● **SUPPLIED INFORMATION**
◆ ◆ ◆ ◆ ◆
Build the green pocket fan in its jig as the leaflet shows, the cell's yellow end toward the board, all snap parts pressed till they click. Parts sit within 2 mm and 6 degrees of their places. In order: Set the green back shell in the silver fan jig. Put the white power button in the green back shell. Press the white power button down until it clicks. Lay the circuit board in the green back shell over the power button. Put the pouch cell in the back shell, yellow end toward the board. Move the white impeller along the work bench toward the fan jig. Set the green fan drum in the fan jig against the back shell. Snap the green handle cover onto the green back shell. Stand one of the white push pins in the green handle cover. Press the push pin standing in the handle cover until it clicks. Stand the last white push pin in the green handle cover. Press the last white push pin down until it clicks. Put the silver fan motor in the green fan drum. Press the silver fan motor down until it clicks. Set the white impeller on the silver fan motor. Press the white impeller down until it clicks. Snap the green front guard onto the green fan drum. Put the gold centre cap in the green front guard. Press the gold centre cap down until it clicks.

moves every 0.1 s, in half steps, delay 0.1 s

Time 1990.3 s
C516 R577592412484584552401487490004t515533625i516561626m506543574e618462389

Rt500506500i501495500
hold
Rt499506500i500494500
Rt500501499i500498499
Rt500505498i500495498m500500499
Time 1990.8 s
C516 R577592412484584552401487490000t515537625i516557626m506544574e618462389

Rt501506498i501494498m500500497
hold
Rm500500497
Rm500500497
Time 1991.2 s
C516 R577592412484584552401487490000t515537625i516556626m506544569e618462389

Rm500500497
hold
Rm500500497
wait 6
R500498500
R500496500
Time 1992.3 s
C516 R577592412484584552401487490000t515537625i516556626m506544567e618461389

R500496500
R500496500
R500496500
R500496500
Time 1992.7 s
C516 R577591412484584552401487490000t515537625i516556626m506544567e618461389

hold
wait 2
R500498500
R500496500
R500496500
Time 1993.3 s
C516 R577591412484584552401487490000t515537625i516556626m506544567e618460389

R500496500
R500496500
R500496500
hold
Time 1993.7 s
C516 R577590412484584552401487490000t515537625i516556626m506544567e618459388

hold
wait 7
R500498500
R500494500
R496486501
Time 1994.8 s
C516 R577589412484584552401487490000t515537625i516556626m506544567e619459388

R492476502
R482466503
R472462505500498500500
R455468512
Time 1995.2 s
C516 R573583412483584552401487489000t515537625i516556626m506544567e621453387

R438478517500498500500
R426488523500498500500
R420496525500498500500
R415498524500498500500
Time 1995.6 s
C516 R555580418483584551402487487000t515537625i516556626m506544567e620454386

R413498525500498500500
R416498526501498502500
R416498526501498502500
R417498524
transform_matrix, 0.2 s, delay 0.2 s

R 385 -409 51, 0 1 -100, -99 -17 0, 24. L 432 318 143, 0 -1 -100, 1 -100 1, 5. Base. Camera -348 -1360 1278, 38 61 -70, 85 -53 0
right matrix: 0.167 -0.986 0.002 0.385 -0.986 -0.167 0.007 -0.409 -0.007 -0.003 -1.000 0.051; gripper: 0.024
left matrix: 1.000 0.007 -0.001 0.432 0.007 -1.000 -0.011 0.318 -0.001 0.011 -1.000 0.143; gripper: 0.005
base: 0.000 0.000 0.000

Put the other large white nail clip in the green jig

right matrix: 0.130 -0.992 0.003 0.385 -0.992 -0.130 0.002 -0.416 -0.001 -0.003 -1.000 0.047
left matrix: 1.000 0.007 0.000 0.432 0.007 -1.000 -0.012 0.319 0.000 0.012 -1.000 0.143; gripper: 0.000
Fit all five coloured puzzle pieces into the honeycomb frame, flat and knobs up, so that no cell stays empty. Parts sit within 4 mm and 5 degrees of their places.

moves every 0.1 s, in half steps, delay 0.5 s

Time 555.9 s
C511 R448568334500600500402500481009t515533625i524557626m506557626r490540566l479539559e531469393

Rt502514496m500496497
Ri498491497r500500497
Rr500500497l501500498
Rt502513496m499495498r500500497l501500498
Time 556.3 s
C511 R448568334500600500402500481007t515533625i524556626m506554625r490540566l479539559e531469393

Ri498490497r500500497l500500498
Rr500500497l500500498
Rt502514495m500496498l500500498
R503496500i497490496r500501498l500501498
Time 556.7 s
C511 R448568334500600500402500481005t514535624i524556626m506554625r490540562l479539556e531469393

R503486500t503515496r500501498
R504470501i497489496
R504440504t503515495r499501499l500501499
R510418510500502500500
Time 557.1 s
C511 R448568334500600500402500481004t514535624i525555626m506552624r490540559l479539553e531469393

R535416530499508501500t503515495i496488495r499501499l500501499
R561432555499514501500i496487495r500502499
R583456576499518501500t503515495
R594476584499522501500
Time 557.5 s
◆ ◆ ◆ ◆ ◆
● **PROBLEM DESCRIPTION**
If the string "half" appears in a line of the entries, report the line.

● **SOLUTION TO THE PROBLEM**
moves every 0.1 s, in half steps, delay 0.1 s
moves every 0.1 s, in half steps, delay 0.5 s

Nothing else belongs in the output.